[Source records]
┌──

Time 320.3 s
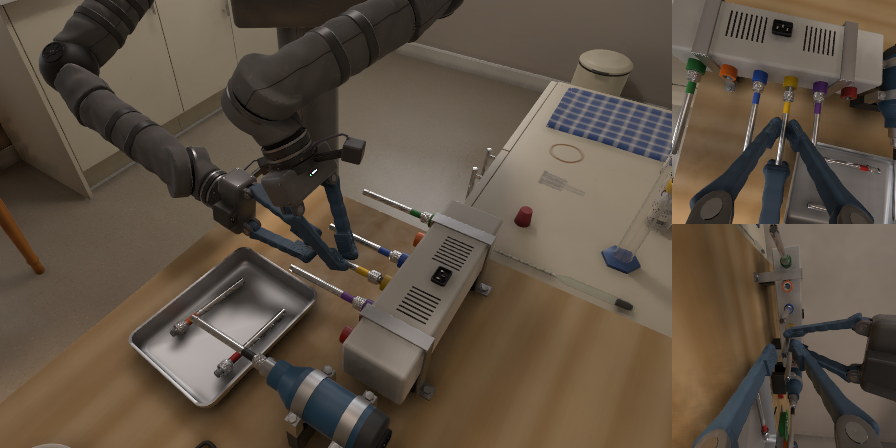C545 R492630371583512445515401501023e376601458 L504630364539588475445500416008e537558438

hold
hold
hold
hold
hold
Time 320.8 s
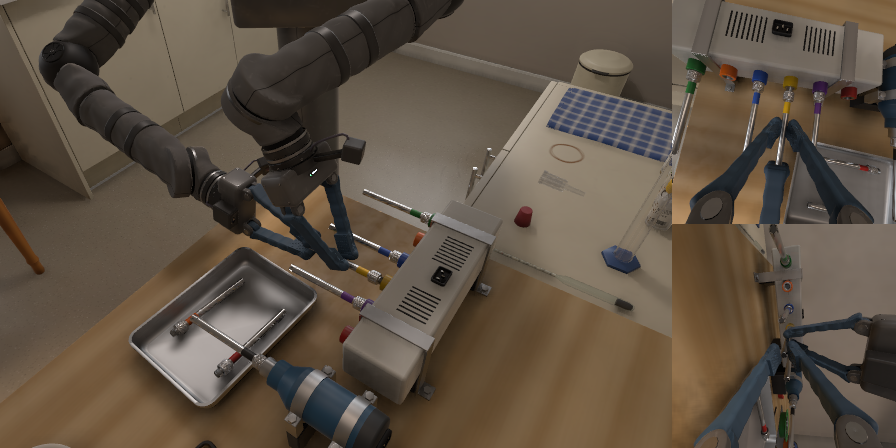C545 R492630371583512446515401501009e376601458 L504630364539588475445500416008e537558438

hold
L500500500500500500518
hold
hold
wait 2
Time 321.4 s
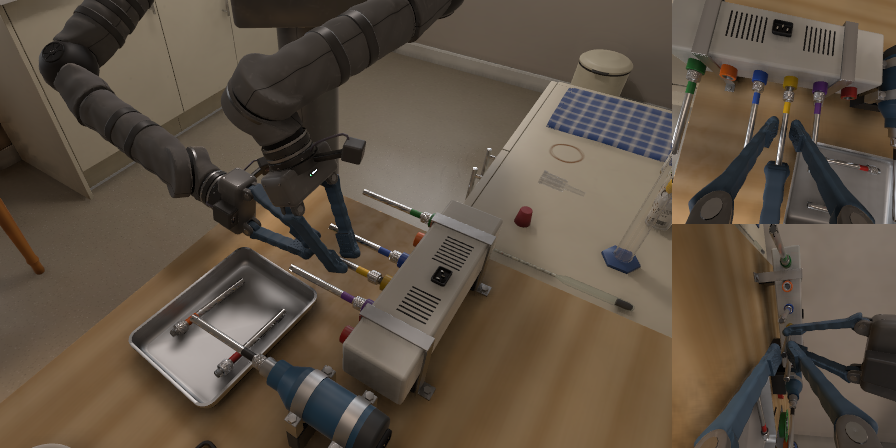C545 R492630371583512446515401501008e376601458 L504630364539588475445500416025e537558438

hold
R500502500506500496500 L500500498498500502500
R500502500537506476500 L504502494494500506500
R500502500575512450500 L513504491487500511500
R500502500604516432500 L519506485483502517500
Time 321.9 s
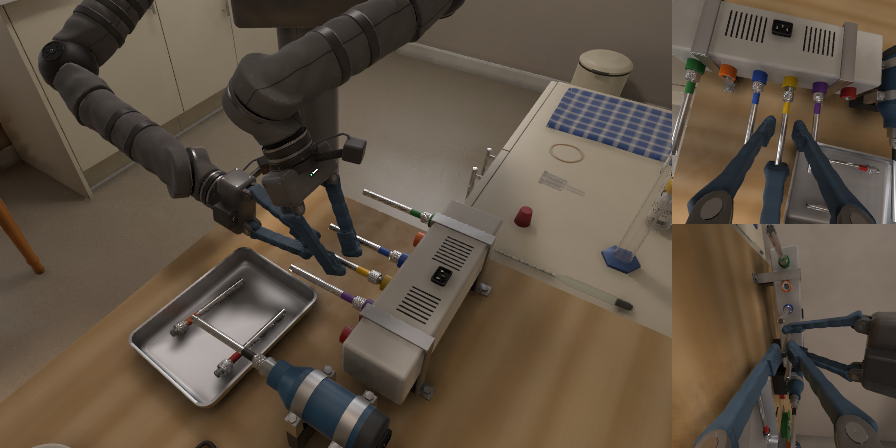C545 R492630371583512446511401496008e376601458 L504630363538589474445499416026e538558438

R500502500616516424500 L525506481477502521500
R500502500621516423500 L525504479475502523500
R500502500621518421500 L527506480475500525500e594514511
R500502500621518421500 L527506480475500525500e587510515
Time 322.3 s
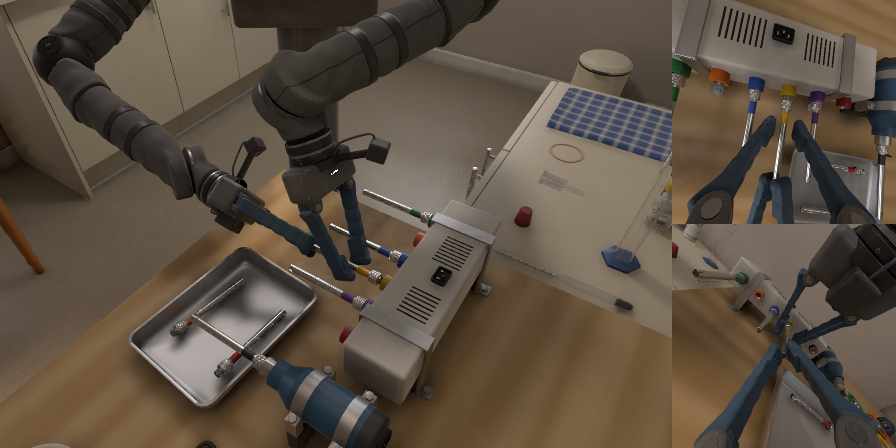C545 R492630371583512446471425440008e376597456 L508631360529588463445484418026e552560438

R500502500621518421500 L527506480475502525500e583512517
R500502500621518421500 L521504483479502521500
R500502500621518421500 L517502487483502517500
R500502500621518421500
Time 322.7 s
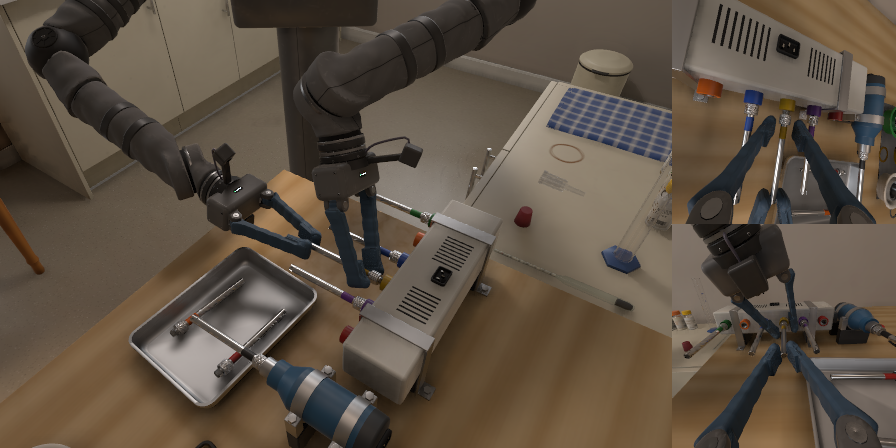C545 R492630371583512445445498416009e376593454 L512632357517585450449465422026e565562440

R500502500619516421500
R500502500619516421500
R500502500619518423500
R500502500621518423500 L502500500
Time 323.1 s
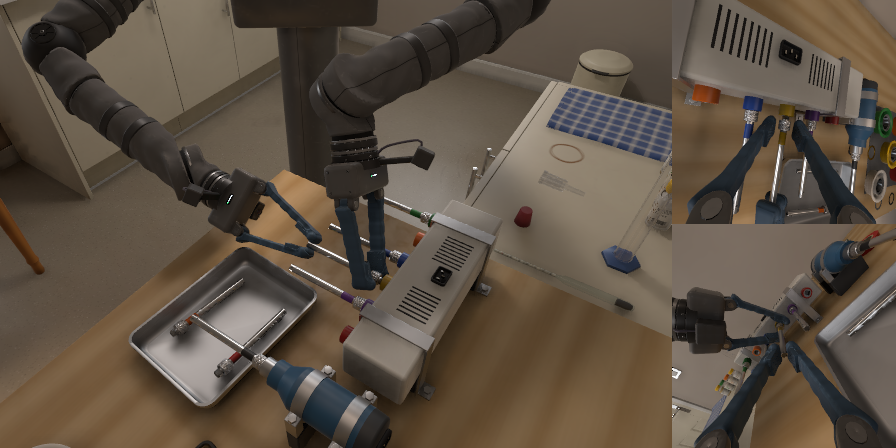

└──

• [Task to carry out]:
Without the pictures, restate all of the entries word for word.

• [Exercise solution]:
Time 320.3 s
C545 R492630371583512445515401501023e376601458 L504630364539588475445500416008e537558438

hold
hold
hold
hold
hold
Time 320.8 s
C545 R492630371583512446515401501009e376601458 L504630364539588475445500416008e537558438

hold
L500500500500500500518
hold
hold
wait 2
Time 321.4 s
C545 R492630371583512446515401501008e376601458 L504630364539588475445500416025e537558438

hold
R500502500506500496500 L500500498498500502500
R500502500537506476500 L504502494494500506500
R500502500575512450500 L513504491487500511500
R500502500604516432500 L519506485483502517500
Time 321.9 s
C545 R492630371583512446511401496008e376601458 L504630363538589474445499416026e538558438

R500502500616516424500 L525506481477502521500
R500502500621516423500 L525504479475502523500
R500502500621518421500 L527506480475500525500e594514511
R500502500621518421500 L527506480475500525500e587510515
Time 322.3 s
C545 R492630371583512446471425440008e376597456 L508631360529588463445484418026e552560438

R500502500621518421500 L527506480475502525500e583512517
R500502500621518421500 L521504483479502521500
R500502500621518421500 L517502487483502517500
R500502500621518421500
Time 322.7 s
C545 R492630371583512445445498416009e376593454 L512632357517585450449465422026e565562440

R500502500619516421500
R500502500619516421500
R500502500619518423500
R500502500621518423500 L502500500
Time 323.1 s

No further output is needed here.